Het gebruik maken van de bevoegdheid om vrijstelling te geven van de
termijn van drie jaar laat onverlet dat de overige bepalingen met betrekking
tot het kortetermijnherstelplan van toepassing zijn, dus ook de bevoegdheid
voor DNB om maatwerk te leveren en in bijzondere gevallen, op verzoek van een
fonds, geheel of gedeeltelijk ontheffing te verlenen van de bepalingen met
betrekking tot het kortetermijnherstelplan. Het moet dan echter gaan om andere
omstandigheden dan die welke aanleiding zijn voor de voorliggende generieke
verlenging.
De voorliggende regeling is uiteraard slechts van toepassing op
pensioenfondsen die na de inwerkingtreding daarvan een herstelplan indienen. Voor
pensioenfondsen waarbij de DNB al eerder een dekkingstekort vaststelde en die
geen uitstel was verleend 1 april 2009 voor de indiening van het
kortetermijnherstelplan, geldt geen vrijstelling. Het gaat daarbij om
pensioenfondsen bij welke de DNB al eerder een onaanvaardbaar dekkingstekort
had vastgesteld.
De voorliggende regeling vervalt met ingang van 1 januari 2011.

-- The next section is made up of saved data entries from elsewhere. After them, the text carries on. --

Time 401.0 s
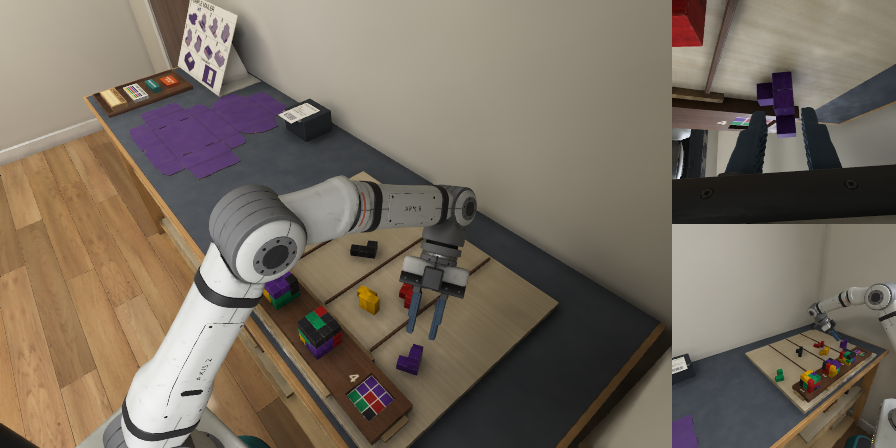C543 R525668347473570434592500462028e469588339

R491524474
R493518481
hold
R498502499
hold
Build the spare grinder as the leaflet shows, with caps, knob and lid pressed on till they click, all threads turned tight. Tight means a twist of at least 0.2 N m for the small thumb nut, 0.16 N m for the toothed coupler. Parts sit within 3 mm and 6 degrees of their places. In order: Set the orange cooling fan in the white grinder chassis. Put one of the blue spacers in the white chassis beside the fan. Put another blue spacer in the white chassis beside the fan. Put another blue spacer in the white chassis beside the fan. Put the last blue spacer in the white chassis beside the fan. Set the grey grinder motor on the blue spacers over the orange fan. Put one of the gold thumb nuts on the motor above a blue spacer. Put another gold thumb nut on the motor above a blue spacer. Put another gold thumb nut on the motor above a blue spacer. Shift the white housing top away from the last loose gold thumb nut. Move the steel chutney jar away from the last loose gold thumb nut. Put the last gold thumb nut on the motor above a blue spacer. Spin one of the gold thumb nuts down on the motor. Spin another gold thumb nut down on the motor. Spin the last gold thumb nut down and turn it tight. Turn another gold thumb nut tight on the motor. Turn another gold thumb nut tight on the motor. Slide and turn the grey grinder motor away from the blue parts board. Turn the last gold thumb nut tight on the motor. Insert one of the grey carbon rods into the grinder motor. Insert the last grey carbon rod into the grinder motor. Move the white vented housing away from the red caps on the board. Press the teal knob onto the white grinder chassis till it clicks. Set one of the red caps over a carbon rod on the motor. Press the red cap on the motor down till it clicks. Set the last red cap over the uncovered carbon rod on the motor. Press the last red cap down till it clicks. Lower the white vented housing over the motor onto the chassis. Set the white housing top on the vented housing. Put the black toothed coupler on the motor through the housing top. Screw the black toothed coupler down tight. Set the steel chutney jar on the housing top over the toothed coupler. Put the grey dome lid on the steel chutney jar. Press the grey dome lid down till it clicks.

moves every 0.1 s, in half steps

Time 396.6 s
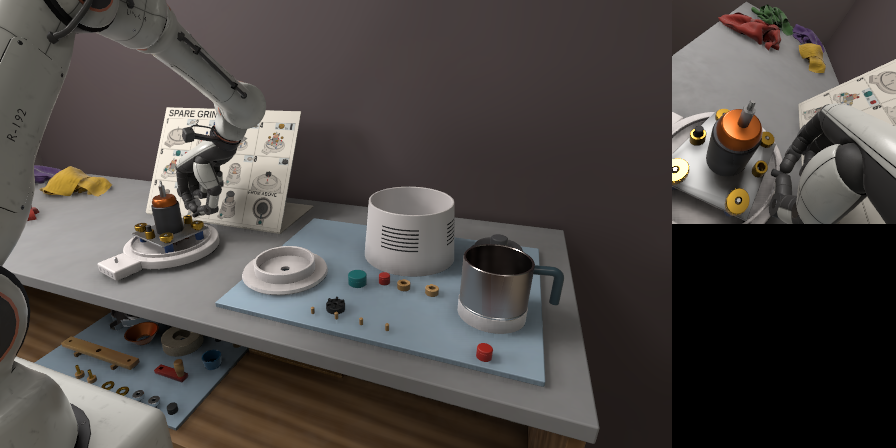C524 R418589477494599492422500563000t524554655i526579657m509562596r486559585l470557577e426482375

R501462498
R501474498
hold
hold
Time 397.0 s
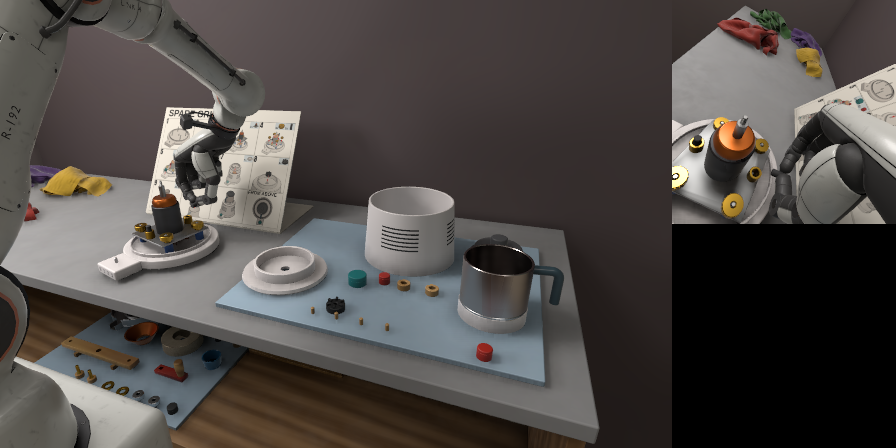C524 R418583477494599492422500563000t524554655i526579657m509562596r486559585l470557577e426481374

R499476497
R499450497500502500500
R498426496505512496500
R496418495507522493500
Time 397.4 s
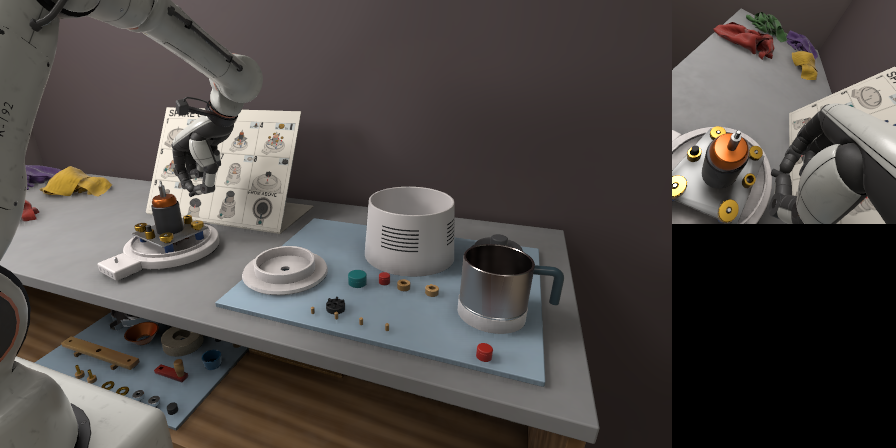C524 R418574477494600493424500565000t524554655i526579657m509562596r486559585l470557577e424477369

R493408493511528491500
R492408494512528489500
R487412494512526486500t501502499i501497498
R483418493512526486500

Vooralsnog ga ik er van uit dat op dat tijdstip een meer ‘normale’ economische
situatie is ontstaan. Aangezien de bevoegdheid van artikel 142 van de
Pensioenwet en artikel 137 van de WVB slechts is verleend voor uitzonderlijke
economische omstandigheden, moet onderhavige generieke vrijstelling alsdan
komen te vervallen. Mocht tegen die tijd blijken dat de uitzonderlijke
omstandigheden zich onverhoopt nog steeds voordoen, dan zal dan bezien moeten
worden of de vrijstellingsregeling moet worden gecontinueerd.
De Minister van
Sociale Zaken en Werkgelegenheid,
J.P.H. Donner.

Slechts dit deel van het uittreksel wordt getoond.